Adventitious roots form from non-root tissues as part of normal development or in response to stress or wounding. The root primordia form in the source tissue, and during emergence the adventitious roots penetrate the inner cell layers and the epidermis; however, the mechanisms underlying this emergence remain largely unexplored. Here, we report that a regulatory module composed of the AP2/ERF transcription factor ABSCISIC ACID INSENSITIVE 4 (ABI4), the MAP kinases MPK3 and MPK6, and the phosphatase PP2C12 plays an important role in the emergence of junction adventitious roots (J-ARs) from the root–hypocotyl junctions in Arabidopsis thaliana. ABI4 negatively regulates J-AR emergence, preventing the accumulation of reactive oxygen species and death of epidermal cells, which would otherwise facilitate J-AR emergence. Phosphorylation by MPK3/MPK6 activates ABI4 and dephosphorylation by PP2C12 inactivates ABI4. MPK3/MPK6 also directly phosphorylate and inactivate PP2C12 during J-AR emergence. We propose that this “double-check” mechanism increases the robustness of MAP kinase signaling and finely regulates the local programmed cell death required for J-AR emergence.

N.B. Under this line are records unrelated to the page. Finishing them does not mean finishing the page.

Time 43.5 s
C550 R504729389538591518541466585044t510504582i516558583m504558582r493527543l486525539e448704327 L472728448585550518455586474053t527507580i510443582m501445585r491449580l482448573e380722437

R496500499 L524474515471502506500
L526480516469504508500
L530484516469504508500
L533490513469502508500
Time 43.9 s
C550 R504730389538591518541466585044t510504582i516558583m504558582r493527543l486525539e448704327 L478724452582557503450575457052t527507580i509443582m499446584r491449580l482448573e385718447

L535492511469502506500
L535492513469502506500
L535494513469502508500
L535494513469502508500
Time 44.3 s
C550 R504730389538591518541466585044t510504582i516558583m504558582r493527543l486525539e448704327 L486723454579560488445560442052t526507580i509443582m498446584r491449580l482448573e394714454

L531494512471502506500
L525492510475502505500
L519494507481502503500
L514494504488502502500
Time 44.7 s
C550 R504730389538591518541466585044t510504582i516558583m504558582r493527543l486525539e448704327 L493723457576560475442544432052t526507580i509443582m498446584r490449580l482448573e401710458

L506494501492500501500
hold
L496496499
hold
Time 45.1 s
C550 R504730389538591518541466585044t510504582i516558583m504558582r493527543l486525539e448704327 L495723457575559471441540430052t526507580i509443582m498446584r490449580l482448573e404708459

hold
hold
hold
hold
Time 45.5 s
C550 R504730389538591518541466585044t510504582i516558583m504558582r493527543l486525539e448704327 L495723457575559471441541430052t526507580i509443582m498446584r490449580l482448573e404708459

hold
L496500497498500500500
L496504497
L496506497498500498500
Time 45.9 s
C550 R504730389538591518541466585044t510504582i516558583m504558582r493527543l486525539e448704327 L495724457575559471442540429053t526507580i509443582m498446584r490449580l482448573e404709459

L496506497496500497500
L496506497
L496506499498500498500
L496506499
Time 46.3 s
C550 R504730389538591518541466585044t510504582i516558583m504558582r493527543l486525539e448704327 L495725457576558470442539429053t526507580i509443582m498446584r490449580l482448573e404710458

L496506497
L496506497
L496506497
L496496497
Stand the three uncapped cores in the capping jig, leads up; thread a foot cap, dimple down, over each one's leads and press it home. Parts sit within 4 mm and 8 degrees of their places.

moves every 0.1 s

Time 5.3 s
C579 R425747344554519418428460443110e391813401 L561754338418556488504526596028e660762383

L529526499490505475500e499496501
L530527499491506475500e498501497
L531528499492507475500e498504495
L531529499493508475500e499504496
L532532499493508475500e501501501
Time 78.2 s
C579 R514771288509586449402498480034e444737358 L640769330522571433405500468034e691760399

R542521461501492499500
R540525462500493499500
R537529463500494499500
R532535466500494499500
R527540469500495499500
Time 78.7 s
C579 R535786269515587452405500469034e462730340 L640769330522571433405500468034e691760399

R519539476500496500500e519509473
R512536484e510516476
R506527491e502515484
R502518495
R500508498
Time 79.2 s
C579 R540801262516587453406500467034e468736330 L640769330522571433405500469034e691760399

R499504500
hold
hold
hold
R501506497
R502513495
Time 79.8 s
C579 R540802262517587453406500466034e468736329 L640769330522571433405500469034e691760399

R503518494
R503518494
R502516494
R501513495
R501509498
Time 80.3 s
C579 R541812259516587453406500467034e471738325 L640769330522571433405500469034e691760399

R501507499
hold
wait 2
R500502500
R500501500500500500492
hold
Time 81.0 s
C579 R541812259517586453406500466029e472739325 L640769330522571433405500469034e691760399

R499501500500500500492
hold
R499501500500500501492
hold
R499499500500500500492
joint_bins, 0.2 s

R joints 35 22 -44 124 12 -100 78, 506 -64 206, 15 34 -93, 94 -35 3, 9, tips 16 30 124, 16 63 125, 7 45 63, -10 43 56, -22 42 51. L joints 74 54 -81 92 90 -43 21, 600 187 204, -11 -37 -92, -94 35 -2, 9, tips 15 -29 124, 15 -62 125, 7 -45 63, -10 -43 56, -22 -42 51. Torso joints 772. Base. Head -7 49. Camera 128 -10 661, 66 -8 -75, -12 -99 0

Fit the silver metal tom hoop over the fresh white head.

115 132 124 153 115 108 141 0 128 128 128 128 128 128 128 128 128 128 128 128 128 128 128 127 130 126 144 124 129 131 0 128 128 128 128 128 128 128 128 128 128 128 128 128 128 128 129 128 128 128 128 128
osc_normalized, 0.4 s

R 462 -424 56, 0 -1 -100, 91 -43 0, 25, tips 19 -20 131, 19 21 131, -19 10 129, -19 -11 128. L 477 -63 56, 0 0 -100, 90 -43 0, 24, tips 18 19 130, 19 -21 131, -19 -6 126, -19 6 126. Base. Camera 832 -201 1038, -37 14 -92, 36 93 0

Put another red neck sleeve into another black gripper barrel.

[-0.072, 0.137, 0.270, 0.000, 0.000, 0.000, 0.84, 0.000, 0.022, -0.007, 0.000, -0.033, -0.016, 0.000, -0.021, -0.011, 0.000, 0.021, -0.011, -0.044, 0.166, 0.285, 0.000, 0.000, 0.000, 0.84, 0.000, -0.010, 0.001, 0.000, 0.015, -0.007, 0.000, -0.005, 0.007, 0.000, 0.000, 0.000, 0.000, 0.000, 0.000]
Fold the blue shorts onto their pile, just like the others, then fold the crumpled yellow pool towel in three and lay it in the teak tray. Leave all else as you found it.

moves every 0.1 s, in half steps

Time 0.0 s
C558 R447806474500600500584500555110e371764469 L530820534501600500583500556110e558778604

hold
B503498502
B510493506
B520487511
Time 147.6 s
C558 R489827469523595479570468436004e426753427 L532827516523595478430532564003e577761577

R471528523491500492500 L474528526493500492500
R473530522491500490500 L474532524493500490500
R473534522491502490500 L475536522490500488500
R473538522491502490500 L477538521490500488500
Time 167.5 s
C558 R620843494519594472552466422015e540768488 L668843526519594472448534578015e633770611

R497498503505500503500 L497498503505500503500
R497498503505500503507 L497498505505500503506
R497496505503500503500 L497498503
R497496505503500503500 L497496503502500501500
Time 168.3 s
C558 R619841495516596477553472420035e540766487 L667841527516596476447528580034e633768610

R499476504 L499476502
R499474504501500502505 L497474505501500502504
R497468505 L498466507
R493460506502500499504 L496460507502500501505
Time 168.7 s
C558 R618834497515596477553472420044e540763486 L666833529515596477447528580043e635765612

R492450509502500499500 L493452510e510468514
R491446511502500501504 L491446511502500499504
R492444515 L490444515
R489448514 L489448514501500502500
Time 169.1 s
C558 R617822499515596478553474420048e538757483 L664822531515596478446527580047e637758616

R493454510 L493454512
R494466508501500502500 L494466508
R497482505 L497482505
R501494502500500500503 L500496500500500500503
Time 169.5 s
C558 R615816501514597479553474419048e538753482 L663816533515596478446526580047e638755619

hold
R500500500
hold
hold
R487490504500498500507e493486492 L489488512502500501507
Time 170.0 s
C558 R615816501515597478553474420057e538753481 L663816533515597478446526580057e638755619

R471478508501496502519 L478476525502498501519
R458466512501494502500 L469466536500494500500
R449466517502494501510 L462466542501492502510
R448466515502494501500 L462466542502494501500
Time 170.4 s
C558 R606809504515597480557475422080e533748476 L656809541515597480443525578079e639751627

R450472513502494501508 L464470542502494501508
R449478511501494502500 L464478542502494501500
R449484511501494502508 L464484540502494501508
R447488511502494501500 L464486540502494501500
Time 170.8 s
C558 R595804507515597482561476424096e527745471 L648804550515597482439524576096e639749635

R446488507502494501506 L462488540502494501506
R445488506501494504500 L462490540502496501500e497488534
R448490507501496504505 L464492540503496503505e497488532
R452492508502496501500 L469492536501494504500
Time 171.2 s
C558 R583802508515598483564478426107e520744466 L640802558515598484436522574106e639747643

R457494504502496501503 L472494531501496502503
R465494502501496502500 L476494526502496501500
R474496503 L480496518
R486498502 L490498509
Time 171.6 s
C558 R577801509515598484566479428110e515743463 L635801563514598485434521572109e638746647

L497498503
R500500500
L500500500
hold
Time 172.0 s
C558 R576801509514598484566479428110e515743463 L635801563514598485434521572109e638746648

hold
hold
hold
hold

不定根从非根组织形成，作为正常发育的一部分或对压力或创伤的反应。根原基在源组织中形成，并且在出苗期间不定根穿透内部细胞层和表皮；但是，这种出现的潜在机制在很大程度上仍未得到探索。在这里，我们报告说，由AP2 / ERF转录因子ABSCISIC ACID INSENSITIVE 4（ABI4），MAP激酶MPK3和MPK6和磷酸酶PP2C12组成的调控模块在结不定根（J-ARs）的出现中起重要作用）从拟南芥的根-下胚轴交界处。ABI4负调节J-AR的出现，防止活性氧的积累和表皮细胞的死亡，否则会促进J-AR的出现。MPK3 / MPK6的磷酸化激活ABI4，PP2C12的去磷酸化使ABI4失活。在J-AR出现期间，MPK3 / MPK6也直接磷酸化PP2C12并使之失活。我们建议这种“双重检查”机制增加MAP激酶信号传导的鲁棒性，并精细调节J-AR出现所需的局部程序性细胞死亡。